Laura Hodges Taylor, a partner at the Boston law firm Goodwin Procter, said it's not just the IPO market that's driving biotech deals. It's the fact that so many millions of dollars have been raised by venture firms over the past few years -- and that new life-science funds continue to be raised.
''Some of these funds are huge," Hodges Taylor said. ''I think people still see life sciences as the future technology with upside. It's going to be a major part of the economic growth of the next decade."

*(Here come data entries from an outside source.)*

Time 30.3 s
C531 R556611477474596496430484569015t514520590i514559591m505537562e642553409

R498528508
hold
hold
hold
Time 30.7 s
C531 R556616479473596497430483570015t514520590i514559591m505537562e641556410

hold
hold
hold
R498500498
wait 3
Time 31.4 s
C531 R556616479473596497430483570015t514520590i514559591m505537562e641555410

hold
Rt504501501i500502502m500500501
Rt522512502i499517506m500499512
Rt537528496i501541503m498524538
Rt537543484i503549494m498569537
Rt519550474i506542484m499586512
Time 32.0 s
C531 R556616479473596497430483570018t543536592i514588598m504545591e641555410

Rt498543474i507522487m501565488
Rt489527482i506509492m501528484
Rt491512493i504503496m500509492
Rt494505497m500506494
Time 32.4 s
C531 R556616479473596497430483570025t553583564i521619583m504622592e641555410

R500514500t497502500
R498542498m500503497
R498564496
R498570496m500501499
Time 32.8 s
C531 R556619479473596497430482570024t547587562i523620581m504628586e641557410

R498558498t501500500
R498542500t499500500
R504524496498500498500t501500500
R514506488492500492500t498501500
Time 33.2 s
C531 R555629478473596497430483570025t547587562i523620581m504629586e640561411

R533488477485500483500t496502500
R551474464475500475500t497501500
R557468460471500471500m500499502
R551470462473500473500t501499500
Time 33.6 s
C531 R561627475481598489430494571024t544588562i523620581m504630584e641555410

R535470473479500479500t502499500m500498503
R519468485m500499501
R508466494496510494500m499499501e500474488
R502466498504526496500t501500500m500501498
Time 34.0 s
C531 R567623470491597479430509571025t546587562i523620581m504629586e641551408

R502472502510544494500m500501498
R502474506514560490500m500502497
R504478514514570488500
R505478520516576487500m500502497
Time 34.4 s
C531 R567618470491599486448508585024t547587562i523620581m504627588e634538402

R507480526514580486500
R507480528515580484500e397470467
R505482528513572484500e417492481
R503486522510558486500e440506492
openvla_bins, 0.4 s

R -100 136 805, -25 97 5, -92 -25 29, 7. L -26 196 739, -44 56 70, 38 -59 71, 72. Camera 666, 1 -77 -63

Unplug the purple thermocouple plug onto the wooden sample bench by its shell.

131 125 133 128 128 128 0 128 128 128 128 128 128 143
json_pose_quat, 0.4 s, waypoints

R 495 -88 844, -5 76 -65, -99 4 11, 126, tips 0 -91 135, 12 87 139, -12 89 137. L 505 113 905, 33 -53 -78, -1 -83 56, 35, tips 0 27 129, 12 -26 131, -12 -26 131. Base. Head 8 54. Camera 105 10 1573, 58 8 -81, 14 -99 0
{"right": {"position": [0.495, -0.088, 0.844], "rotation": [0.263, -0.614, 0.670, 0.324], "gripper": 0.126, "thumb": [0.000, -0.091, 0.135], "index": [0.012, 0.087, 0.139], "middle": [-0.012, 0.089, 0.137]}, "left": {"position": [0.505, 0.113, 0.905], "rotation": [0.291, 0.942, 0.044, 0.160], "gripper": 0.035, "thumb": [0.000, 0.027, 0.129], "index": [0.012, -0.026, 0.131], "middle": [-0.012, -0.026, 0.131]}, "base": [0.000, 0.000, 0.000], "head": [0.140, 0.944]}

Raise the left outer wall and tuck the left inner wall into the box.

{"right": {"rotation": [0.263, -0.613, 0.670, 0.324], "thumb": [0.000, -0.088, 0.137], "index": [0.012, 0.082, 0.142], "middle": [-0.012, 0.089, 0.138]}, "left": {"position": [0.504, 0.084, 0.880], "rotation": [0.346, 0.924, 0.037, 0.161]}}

Biotechnology was by far the briskest area of venture investing in New England last year, as firms poured $802 million into life-science deals, or nearly one in every three dollars invested. By contrast, the software sector, generally the Boston area's strongest start-up realm, raised $593 million, according to PricewaterhouseCoopers, an accounting firm that tracks venture activity.
The big risk with biotech firms, which is often even more pronounced than at high-tech start-ups, is that it often takes years for investments to pay off. ''Like the Internet, these things don't have instant revenues," said Hodges Taylor.
Highland's Mulloy said Archemix has something of a headstart in that its founding technology was developed at the University of Colorado 14 years ago. Aptamer therapies are ready for prime time, he said. The company's first drug, an anticoagulant for coronory [sic] bypass surgery, is scheduled to go to clinical trials this year.
Other venture firms in the deal include Atlas Venture, Prospect Venture Partners, Schroder Ventures Life Sciences, Rho Ventures, Care Capital, MDS Capital, POSCO BioVentures, and US Trust Private Equity.